Data at rest persists indefinitely – it continues existing in storage until deleted or overwritten. Data in process is transient – it only temporarily exists in memory during processing before being discarded or persisted back to storage.

Accessibility

Data at rest must be read from storage before use. Data in process is already loaded into memory and immediately accessible by processing units.

State

Data at rest is idle/inactive. Data in process is active and being operated on.

Security

Data at rest can leverage certain security mechanisms like file system permissions, database access controls, and encryption. These mechanisms are not applicable to data in process residing in memory.

Security Risks and Challenges

The different characteristics of data in process present unique security challenges:

  • No inherent access controls – Processing units can directly access in-memory data without any file system or database access controls.
  • Vulnerable to exploits – Software vulnerabilities may allow attackers to read or manipulate in-memory data.
  • Unencrypted – Data in process often resides in memory unencrypted even if stored encrypted on disk.
  • Memory scraping – Malware or malicious insiders may scrape sensitive data from memory.
  • Data remanence – Data in volatile memory can persist for seconds to minutes after power loss.

These risks necessitate additional security measures for data in process which we will discuss next.

Securing Data in Process

Protecting data in process brings unique challenges compared to securing data at rest. Some key measures include:

Access controls

Use memory access control mechanisms provided by CPUs and operating systems to prevent unauthorized access to process memory space.

Encryption

Leverage in-memory encryption technologies to encrypt data within RAM. This mitigates memory scraping risks.

Memory wiping

Overwrite freed memory locations to prevent data remanence in volatile memory.

Code integrity

Employ code signing to validate software integrity and prevent execution of malicious code.

Process isolation

Isolate compute processes into separate protected memory regions to limit access.

Trusted execution

Utilize trusted execution environments provided by CPUs to secure sensitive processing.

Intrusion detection

Monitor for signs of memory tampering and unexpected memory access patterns.

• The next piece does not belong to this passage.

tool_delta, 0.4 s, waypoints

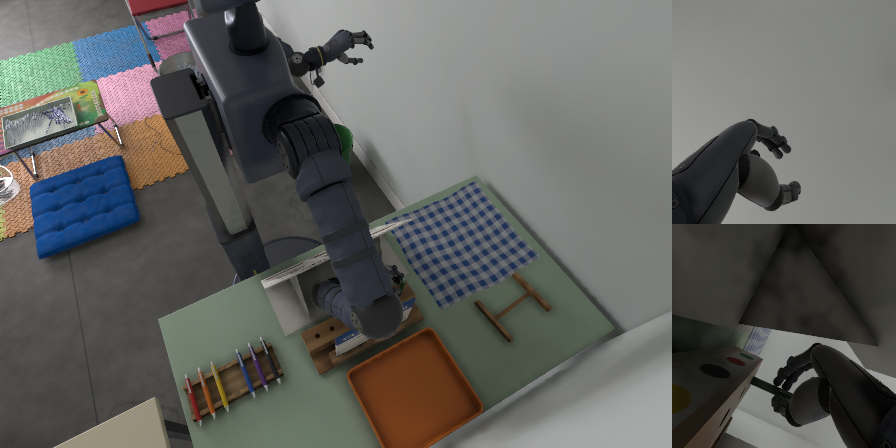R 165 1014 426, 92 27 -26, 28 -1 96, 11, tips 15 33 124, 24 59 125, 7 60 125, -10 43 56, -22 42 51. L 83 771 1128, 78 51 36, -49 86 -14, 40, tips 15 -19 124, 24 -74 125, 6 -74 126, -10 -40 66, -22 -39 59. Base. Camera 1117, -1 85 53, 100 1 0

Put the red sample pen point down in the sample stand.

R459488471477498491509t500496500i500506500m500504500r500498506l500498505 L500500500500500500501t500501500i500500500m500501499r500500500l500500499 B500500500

Data in Process vs. Data in Transit

Data in process should not be confused with data in transit. Data in transit refers to data being transmitted over networks. Some key differences:

Factor Data in Process Data in Transit
Location Temporary memory (RAM) Network cables/wireless
State Active – being processed Active – being transmitted
Security Access controls, encryption Encryption, tunneling
Lifetime Transient – temporary Temporary during transmission

As shown, both data in process and in transit are active/temporary states unlike data at rest. However, data in process resides locally in memory while data in transit is physically moving across networks.

Recommendations

Based on our analysis, here are some key recommendations for securing data in process:

  • Classify which data absolutely requires protection when in memory to guide security measures.
  • Assess risk levels – threat models, impact of exposure, types of processing performed.
  • Evaluate hardware-based security technologies like secure enclaves offered by AMD and Intel.
  • Implement least privilege – only expose data to processes and users that need access.
  • Train developers on secure coding practices to avoid vulnerabilities.
  • Continuously monitor controls and emerging threats to data in process.

Conclusion

Data in process presents unique security challenges compared to data at rest:

  • Resides unencrypted in volatile memory while active.
  • Bypasses access controls that apply to data on disk.
  • Directly accessible by processors once in memory.
  • Susceptible to exploits, memory scraping, data remanence.

Specific measures must be taken to protect data actively being processed beyond traditional data at rest protections. Going forward, securing data in process will become an increasingly critical aspect of defense as threats evolve.